Sydney Miller, born in the UK in March 2020, has an extremely rare disease. Newsweek recently carried a story about Sydney and her illness. This little girl captured the hearts of so many Facebook followers that her mother set up a special Facebook page for Sydney’s medical updates.
Like many other babies with a rare disease, Sydney began life as a normal baby. Sydney’s parents, Stacie age 36, and Stuart age 47 own a wedding car service in Dunbar, Scotland. They have five children.
Her mom said that Sydney did not show signs of being anything other than a normal baby born just before the beginning of the COVID pandemic lockdown.
The first indication of health problems began when Sydney was unable to open her eyes. Her doctor diagnosed Horner syndrome, which is one brown eye and one light-colored eye. Horner syndrome is usually an indication of an underlying illness.

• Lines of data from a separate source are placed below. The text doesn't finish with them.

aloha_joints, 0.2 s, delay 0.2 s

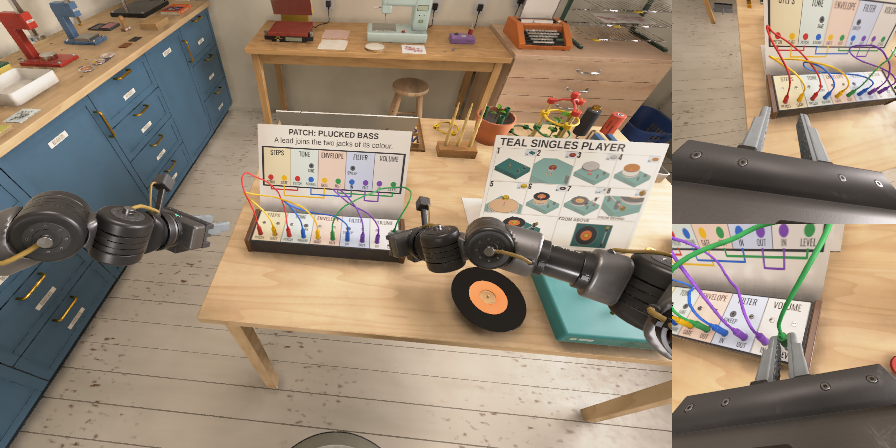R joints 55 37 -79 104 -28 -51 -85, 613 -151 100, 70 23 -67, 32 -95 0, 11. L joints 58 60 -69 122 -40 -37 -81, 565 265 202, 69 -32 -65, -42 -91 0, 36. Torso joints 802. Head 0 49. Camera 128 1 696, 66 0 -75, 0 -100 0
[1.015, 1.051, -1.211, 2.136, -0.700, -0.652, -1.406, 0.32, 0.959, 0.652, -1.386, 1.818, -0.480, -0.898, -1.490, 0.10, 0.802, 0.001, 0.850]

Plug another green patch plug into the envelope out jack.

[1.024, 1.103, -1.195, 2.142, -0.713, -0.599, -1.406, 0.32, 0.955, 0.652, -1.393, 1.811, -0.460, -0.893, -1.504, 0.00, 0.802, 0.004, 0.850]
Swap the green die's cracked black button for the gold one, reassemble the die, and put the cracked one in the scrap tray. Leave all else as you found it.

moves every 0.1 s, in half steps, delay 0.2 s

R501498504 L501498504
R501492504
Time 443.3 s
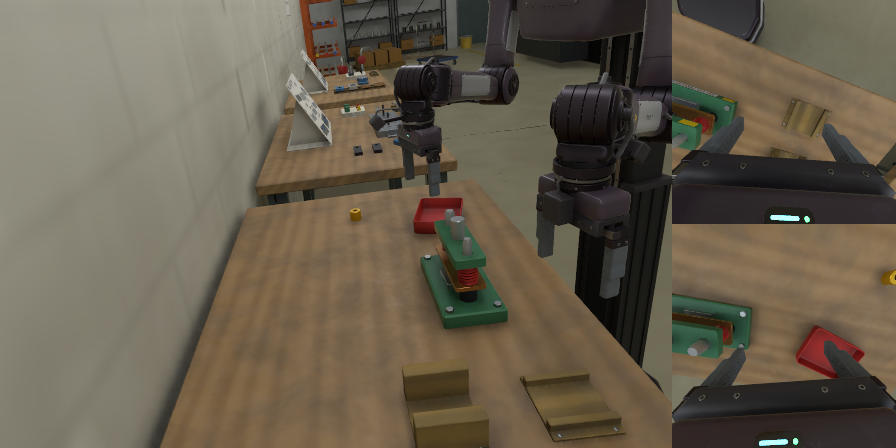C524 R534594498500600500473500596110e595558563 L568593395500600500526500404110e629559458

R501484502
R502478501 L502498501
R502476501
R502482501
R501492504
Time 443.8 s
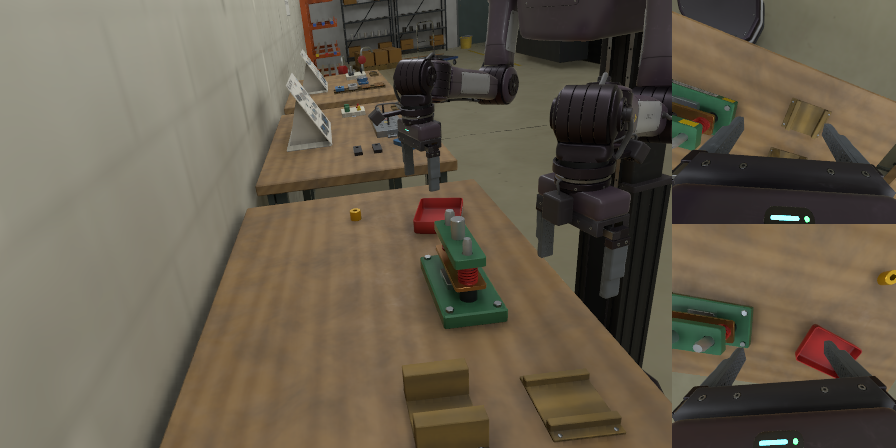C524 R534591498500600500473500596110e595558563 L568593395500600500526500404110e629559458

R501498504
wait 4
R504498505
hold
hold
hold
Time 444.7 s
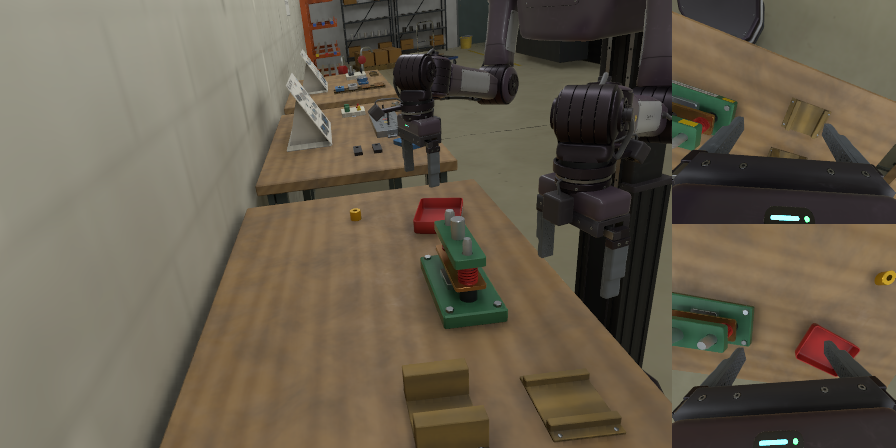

A series of tests followed. One of the attending physicians had just been to a seminar on Primrose syndrome and recognized Sydney’s symptoms immediately. Yet the disease is so rare that none of the other doctors had heard about it. Primrose syndrome was discovered in the 1980s.
Symptoms of the disease gradually began to appear. At 2 ½ Sydney is unable to speak. She requires hearing aids because her inner ear has not fully developed. At twenty pounds, her weight is similar to that of a six-month-old baby. Sydney is unable to crawl or walk. Her mom must carry her.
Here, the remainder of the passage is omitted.